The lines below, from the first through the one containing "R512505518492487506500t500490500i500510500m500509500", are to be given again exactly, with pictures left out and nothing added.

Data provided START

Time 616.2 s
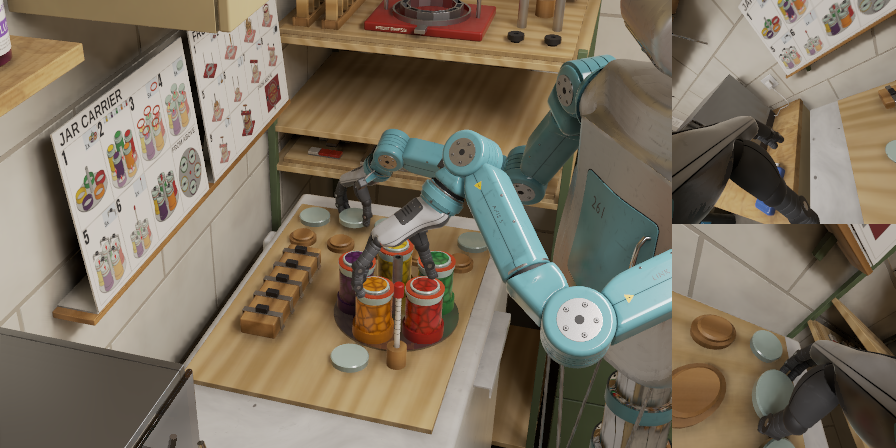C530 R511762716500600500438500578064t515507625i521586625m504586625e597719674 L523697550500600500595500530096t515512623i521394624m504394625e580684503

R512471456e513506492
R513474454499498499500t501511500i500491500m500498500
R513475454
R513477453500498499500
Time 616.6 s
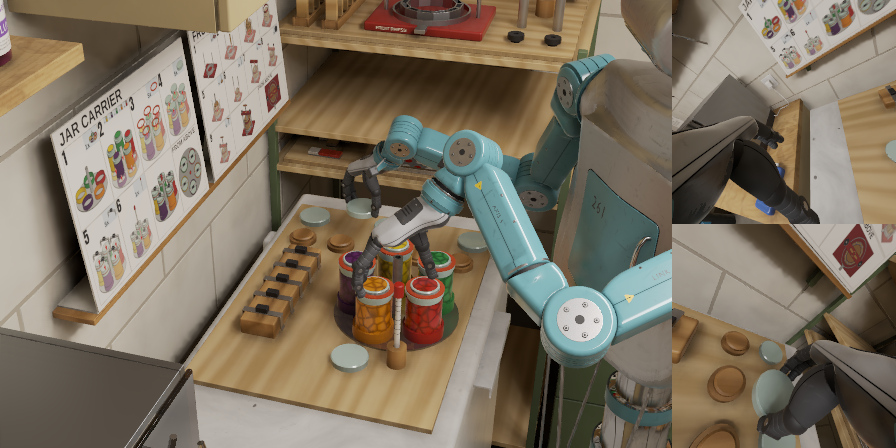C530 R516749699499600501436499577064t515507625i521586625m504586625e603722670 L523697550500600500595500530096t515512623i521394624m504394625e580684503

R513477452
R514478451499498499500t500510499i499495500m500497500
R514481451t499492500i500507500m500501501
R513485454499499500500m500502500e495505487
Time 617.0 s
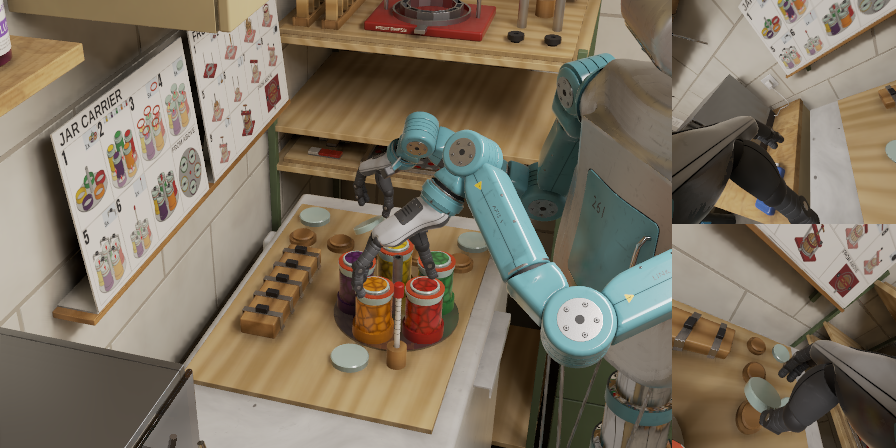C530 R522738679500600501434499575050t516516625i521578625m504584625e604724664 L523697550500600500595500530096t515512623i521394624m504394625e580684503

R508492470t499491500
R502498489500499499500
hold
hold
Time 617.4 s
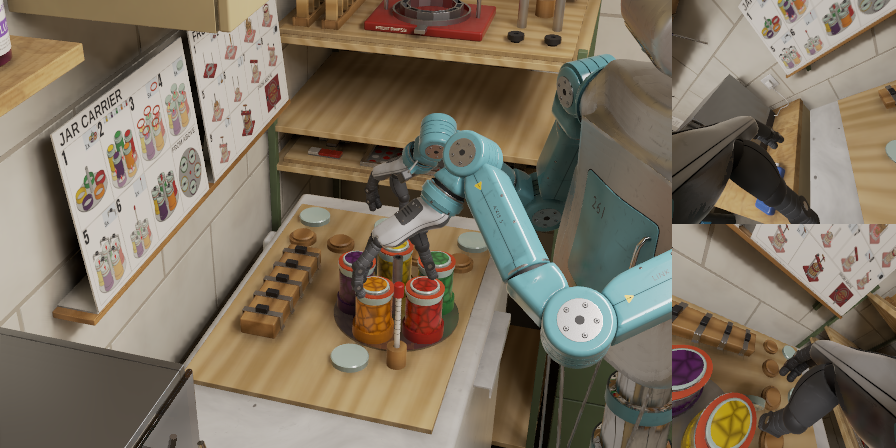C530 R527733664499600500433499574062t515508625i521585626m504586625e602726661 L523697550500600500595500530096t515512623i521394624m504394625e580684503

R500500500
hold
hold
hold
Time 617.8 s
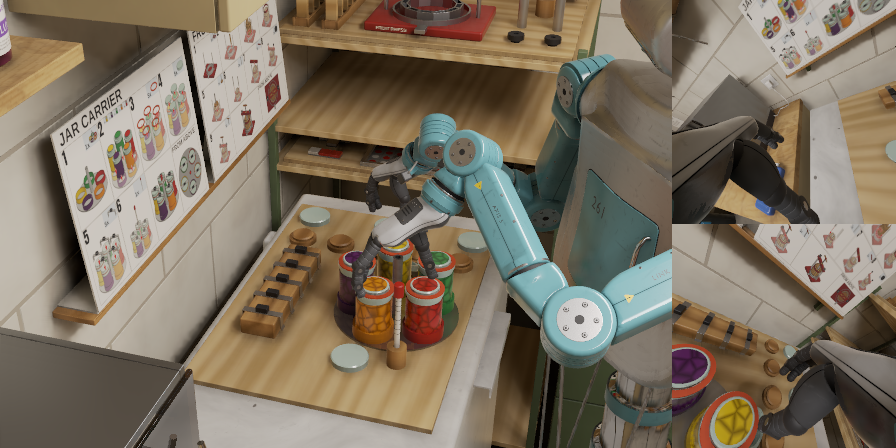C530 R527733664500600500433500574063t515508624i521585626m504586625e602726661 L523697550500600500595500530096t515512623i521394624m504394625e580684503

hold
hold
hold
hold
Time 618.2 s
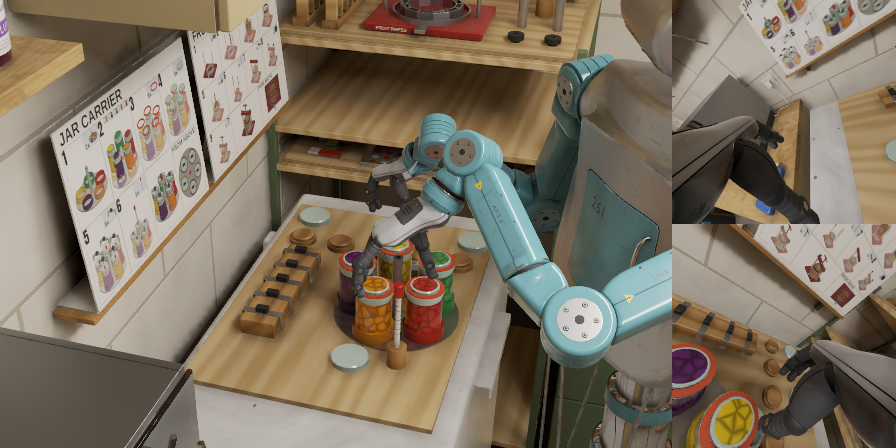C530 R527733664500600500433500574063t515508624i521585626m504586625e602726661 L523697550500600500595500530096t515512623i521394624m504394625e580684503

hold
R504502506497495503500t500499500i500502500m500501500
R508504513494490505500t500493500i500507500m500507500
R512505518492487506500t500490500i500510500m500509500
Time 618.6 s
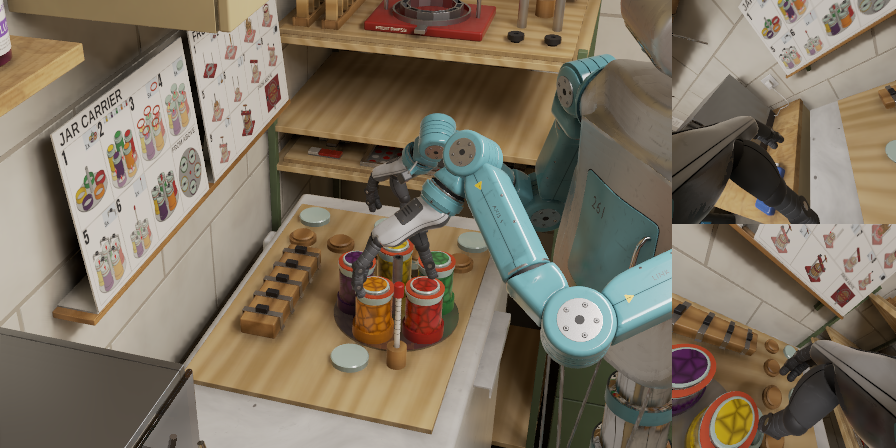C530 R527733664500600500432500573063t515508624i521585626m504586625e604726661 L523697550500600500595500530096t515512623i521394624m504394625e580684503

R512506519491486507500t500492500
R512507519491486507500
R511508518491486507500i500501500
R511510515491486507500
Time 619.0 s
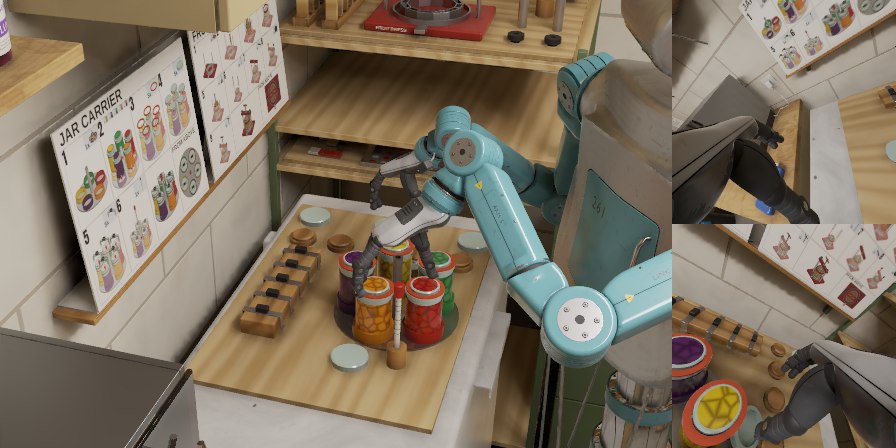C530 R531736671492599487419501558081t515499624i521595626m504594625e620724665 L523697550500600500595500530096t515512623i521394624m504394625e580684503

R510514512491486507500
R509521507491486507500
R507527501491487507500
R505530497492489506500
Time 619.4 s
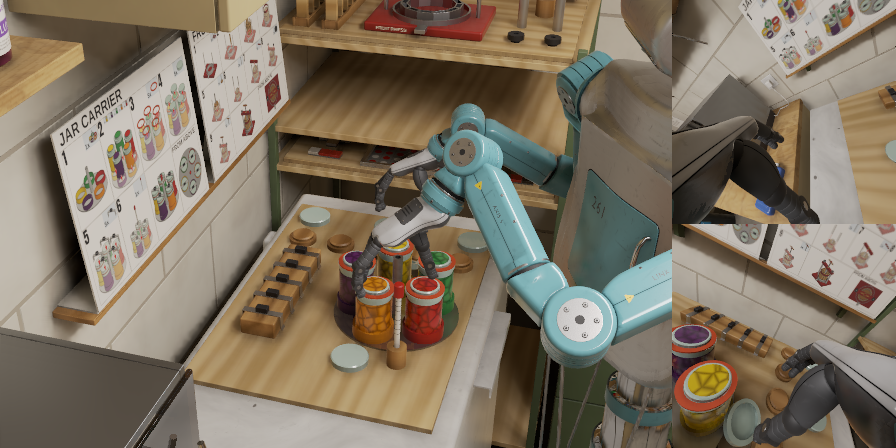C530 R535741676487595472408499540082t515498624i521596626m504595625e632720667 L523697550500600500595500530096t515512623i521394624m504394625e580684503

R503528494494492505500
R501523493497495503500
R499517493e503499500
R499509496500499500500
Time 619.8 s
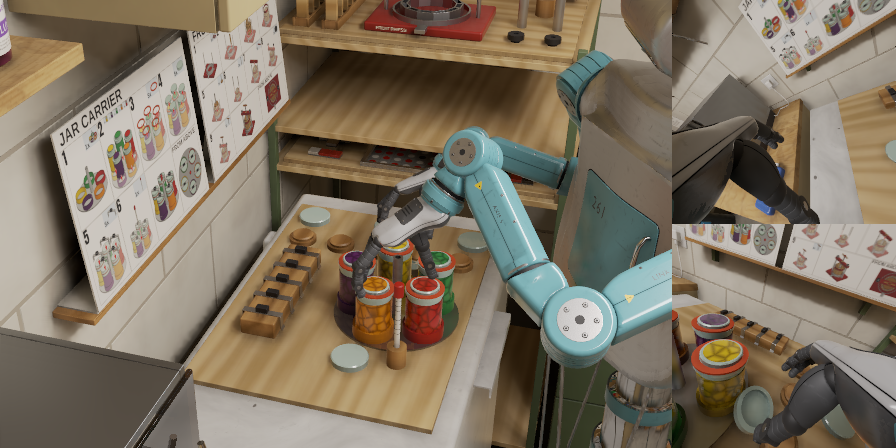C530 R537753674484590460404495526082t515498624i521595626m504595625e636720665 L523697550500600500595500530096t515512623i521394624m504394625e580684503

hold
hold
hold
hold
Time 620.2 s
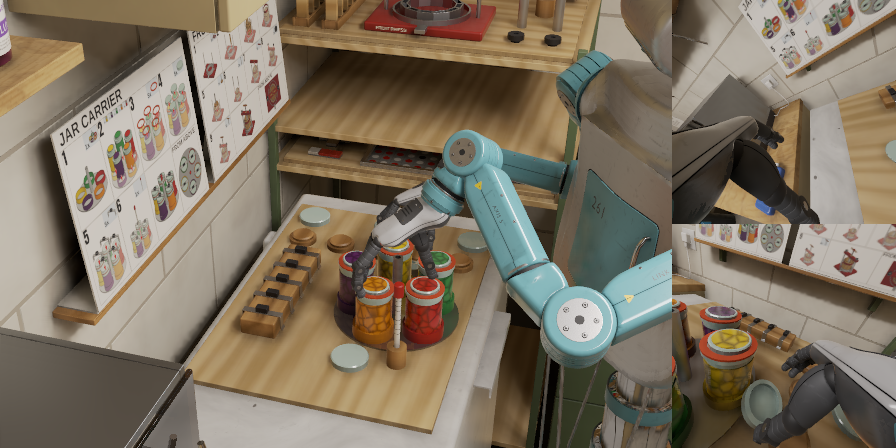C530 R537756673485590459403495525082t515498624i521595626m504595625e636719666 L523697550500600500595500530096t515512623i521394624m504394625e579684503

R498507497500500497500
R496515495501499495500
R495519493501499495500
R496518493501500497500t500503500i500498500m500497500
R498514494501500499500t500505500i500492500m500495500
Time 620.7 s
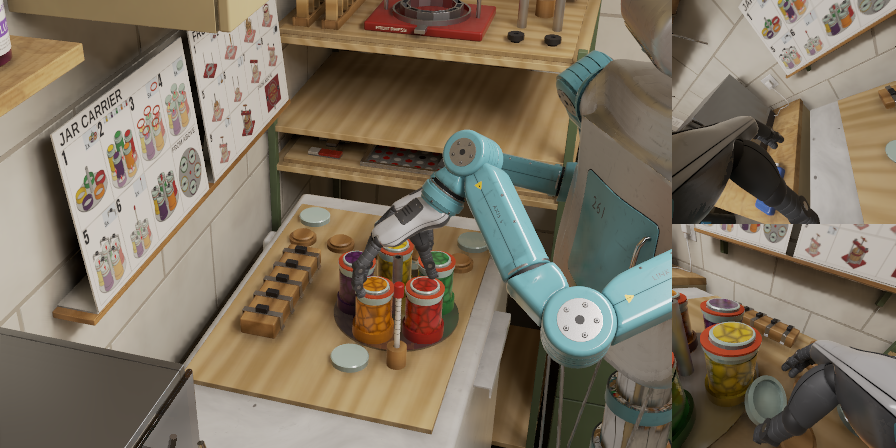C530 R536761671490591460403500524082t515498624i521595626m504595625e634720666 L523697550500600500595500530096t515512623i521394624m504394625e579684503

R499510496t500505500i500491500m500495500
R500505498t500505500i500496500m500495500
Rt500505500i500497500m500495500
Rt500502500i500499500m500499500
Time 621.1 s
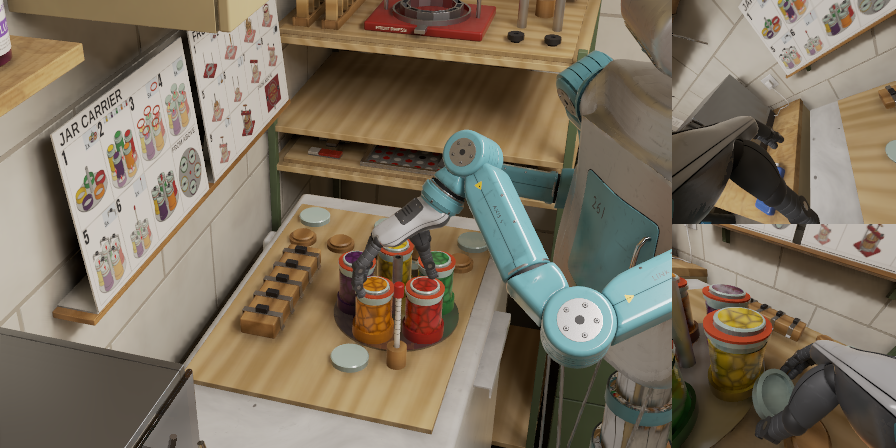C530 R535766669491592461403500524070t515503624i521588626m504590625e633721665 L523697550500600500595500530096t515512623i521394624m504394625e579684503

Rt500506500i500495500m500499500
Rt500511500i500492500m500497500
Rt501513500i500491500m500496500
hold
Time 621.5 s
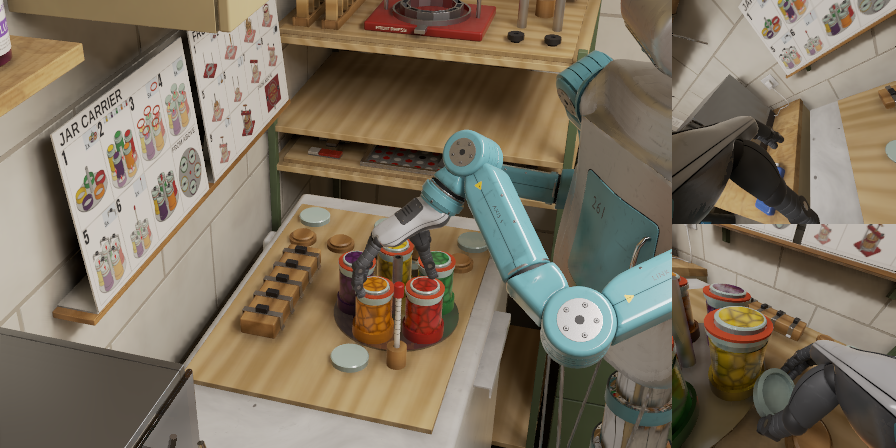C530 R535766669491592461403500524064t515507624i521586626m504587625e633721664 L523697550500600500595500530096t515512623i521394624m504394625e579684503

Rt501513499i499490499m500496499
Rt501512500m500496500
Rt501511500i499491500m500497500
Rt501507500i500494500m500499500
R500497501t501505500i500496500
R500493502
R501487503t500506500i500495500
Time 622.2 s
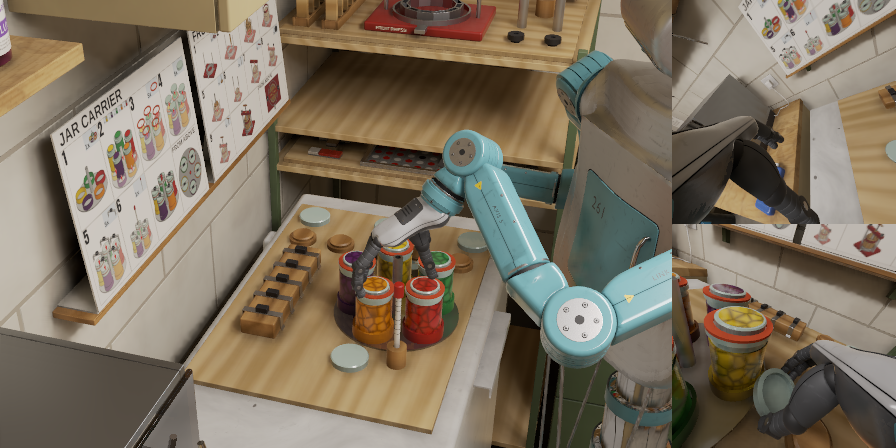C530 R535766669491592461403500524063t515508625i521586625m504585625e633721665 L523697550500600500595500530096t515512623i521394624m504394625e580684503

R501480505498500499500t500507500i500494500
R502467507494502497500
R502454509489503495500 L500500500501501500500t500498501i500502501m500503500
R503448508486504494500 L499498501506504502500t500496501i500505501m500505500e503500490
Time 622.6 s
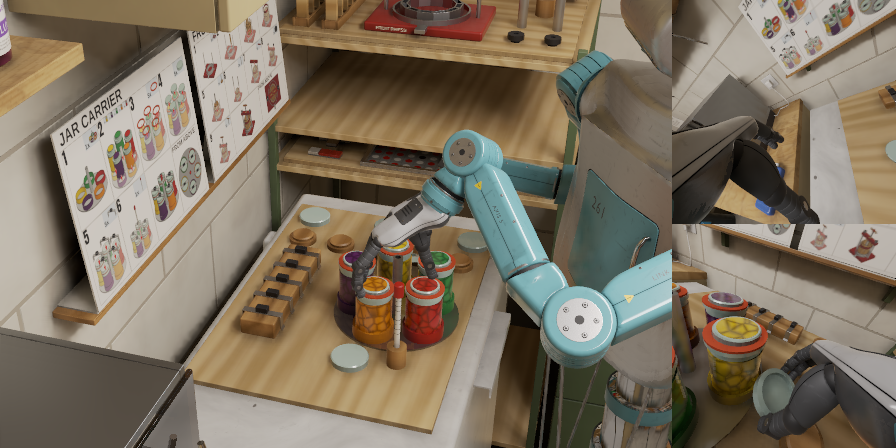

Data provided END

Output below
Time 616.2 s
C530 R511762716500600500438500578064t515507625i521586625m504586625e597719674 L523697550500600500595500530096t515512623i521394624m504394625e580684503

R512471456e513506492
R513474454499498499500t501511500i500491500m500498500
R513475454
R513477453500498499500
Time 616.6 s
C530 R516749699499600501436499577064t515507625i521586625m504586625e603722670 L523697550500600500595500530096t515512623i521394624m504394625e580684503

R513477452
R514478451499498499500t500510499i499495500m500497500
R514481451t499492500i500507500m500501501
R513485454499499500500m500502500e495505487
Time 617.0 s
C530 R522738679500600501434499575050t516516625i521578625m504584625e604724664 L523697550500600500595500530096t515512623i521394624m504394625e580684503

R508492470t499491500
R502498489500499499500
hold
hold
Time 617.4 s
C530 R527733664499600500433499574062t515508625i521585626m504586625e602726661 L523697550500600500595500530096t515512623i521394624m504394625e580684503

R500500500
hold
hold
hold
Time 617.8 s
C530 R527733664500600500433500574063t515508624i521585626m504586625e602726661 L523697550500600500595500530096t515512623i521394624m504394625e580684503

hold
hold
hold
hold
Time 618.2 s
C530 R527733664500600500433500574063t515508624i521585626m504586625e602726661 L523697550500600500595500530096t515512623i521394624m504394625e580684503

hold
R504502506497495503500t500499500i500502500m500501500
R508504513494490505500t500493500i500507500m500507500
R512505518492487506500t500490500i500510500m500509500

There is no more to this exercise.